L’opération a forcément nécessité du renseignement satellitaire en continu, et donc l’aide des alliés occidentaux, pour identifier, dans l’immensité du territoire russe, les aérodromes où se trouvaient les bombardiers. Et observer durant plusieurs mois les habitudes de vie des unités qui se croyaient hors de portée des attaques ukrainiennes.

«Cette attaque audacieuse pose des questions en termes d’escalade nucléaire, sachant que les Russes ont la particularité d’utiliser des versions nucléaires et conventionnelles des mêmes missiles», souligne l’expert en aérospatial. Cette opération peut relativiser le chantage nucléaire exercé par Moscou sur les Occidentaux. Car la Russie pourrait considérer que sa force de dissuasion nucléaire est attaquée, et donc répondre avec une arme nucléaire. Si elle ne le fait pas, ce qui est hautement probable et souhaitable, cela mettra à jour le bluff de Vladimir Poutine qui use, depuis le début de la guerre en Ukraine, de la rhétorique nucléaire.

472 drones russes et sept missiles

Cette spectaculaire contre-offensive a été lancée alors que l’armée russe intensifiait depuis plusieurs jours ses frappes de drones Shahed, de missiles guidés et de bombes planantes contre des infrastructures énergétiques et logistiques ukrainiennes : l’armée de l’air ukrainienne dit avoir été visée par 472 drones et sept missiles dans la seule nuit de samedi à dimanche, un record absolu depuis le début de la guerre, il y a trois ans.

Ces derniers jours, Volodymyr Zelensky avait affirmé que la Russie massait plus de 50 000 soldats à la frontière, faisant craindre une attaque à grande échelle dans la région de Soumy.
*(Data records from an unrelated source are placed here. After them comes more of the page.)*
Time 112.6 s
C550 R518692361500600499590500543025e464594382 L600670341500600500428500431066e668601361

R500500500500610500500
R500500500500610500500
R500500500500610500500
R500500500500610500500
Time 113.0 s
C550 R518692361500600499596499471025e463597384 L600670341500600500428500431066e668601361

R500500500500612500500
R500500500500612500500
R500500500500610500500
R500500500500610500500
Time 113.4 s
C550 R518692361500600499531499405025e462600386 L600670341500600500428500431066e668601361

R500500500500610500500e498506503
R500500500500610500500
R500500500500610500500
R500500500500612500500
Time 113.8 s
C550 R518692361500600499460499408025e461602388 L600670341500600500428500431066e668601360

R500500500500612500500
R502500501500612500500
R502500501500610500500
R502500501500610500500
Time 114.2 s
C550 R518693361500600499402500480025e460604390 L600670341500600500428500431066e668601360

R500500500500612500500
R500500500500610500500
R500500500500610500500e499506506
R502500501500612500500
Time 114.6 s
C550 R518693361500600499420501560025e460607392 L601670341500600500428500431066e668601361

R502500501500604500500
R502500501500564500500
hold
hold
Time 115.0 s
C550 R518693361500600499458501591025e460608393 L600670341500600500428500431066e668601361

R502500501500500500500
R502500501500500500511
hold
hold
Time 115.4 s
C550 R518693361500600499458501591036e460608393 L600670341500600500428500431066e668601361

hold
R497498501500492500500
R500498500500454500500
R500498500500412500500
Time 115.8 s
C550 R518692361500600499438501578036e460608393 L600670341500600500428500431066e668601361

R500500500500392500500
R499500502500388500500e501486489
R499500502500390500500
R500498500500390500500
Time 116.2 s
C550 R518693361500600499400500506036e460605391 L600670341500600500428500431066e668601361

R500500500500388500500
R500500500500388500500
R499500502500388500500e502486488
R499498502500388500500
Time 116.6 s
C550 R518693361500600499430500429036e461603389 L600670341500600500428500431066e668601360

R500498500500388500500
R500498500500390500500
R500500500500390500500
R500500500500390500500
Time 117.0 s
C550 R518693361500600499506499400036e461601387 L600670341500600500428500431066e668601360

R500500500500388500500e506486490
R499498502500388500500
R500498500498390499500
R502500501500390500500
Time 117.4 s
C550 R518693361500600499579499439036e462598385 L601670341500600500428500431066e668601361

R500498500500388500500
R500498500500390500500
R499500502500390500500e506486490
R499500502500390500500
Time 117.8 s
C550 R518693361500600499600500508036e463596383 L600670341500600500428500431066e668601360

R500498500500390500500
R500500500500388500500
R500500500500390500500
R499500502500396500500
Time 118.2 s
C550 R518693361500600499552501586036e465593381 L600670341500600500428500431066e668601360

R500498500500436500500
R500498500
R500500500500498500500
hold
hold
Alors que le commandant des forces terrestres ukrainiennes, Mykhaïlo Drapatiy, a annoncé dimanche sa démission après une frappe russe sur un terrain d’entraînement qui a tué au moins 12 soldats ukrainiens, la Russie a revendiqué la prise de plusieurs villages proches de sa frontière, en face de l’oblast de Koursk.

Moscou semblait bien déterminé à profiter de l’affaiblissement de la défense ukrainienne et du pilonnage de la population civile mené ces dernières semaines pour étendre la zone de front dans le nord-est de l’Ukraine et obliger l’armée ukrainienne à se disperser. Et ainsi arriver en position de force dans les négociations. L’Opération «Toile d’araignée» pourrait rebattre les cartes et s’inviter dans les négociations sur la guerre qui doivent reprendre ce lundi.

Lors de l’attaque sur les bases aériennes, la délégation russe se trouvait justement dans l’avion pour Istanbul, où elle devrait, lundi, participer à une nouvelle série de négociations. L’Ukraine a également annoncé sa venue.